In the midst of a national backlash against police brutality and renewed discussion of Black Lives Matter, people are speaking up in support of BLM. As a result, in at least four cases, this speech, even when it has taken the form of apparel, has led to terminations by employers looking to dodge “political” standpoints.
In San Antonio, Texas, a teacher told local news sources that she was fired from her job at charter school Great Hearts Western Hills in late September, after she refused to stop wearing homemade masks emblazoned with slogans like “Silence Is Violence” and “Black Lives Matter.”
“This is human rights and it should be something that is promoted at our school. It’s an excuse to not talk about it by saying this is politics, talk about it on your own time. It’s just an excuse because they’re uncomfortable with the conversation,” White told CBS affiliate KENS 5 on September 21.
In Fort Worth, Texas, an attorney for a former Whataburger employee said the 19-year-old “lost her job at the fast-food chain shortly after her supervisor told her to remove her Black Lives Matter mask when a white customer complained,” according to a Texas Tribune report from September 26.

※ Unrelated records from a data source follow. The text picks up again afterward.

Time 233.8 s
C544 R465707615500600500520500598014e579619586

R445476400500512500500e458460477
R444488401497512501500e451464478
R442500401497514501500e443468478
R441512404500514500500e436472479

Other people are using the momentum of the George Floyd uprisings and the national attention on Black Lives Matter to bring lawsuits against former employers who they accuse of punishing employees for their support of the movement. Former ‘Real Housewives of Atlanta’ cast member Claudia Jordan announced on September 21 that she is suing Biago Cru & Estate Wines, because she believes the company ended its professional relationship with her in 2018 due to her social media posts in support of Black Lives Matter.
In the lawsuit, Jordan claims that a representative from the wine company told her that “her social media posts against police brutality of African-Americans were ‘too slanted.’”
On September 18, in Philadelphia, Pennsylvania, a former police officer announced that he filed a lawsuit against the PPD, in order to get reinstated in a job he said he believes he lost for speaking up about the racism he experienced in the department as a Black man, and for “his support on social media for Black Lives Matter.”
These claims, and the corporate reasoning behind them, are the latest in a wave of reports on BLM-related terminations. In June, a Taco Bell employee claimed he was fired for wearing a Black Lives Matter mask in the Youngstown, Ohio, location where he worked. Whole Foods workers sued their company in July, citing a series of firings and disciplinary actions for employees wearing Black Lives Matter apparel on the clock.
The employers accused of blocking their former employees’ BLM-related expression pointed to various, newly established rules about uniforms and masks when asked to justify their decisions. The superintendent at the San Antonio teacher’s charter school told KENS 5 that “a policy that face coverings have no external messages… authored by school leaders and teachers in service to the learning environment of our classrooms” was the reason behind the teacher’s firing.
The former Whataburger employee was told by her supervisor, in a taped conversation, that “Whataburger doesn’t want to get into anything political because we’re just hamburgers and fries.” The fast food chain later released a statement calling the reason for the worker’s termination “a disagreement over our company uniform policy.”
The Philadelphia Police Department did not respond to CBS Philly’s request for comment, but did deny the former officer a gun permit after he was terminated, saying he was “likely to act in a manner dangerous to public safety.” Biago Cru & Estate Wines told TMZ it cut contact with ex-Housewife Jordan over “legitimate, non-discriminatory reasons; namely, dissatisfaction with Ms. Jordan’s ability to boost sales in relevant markets.”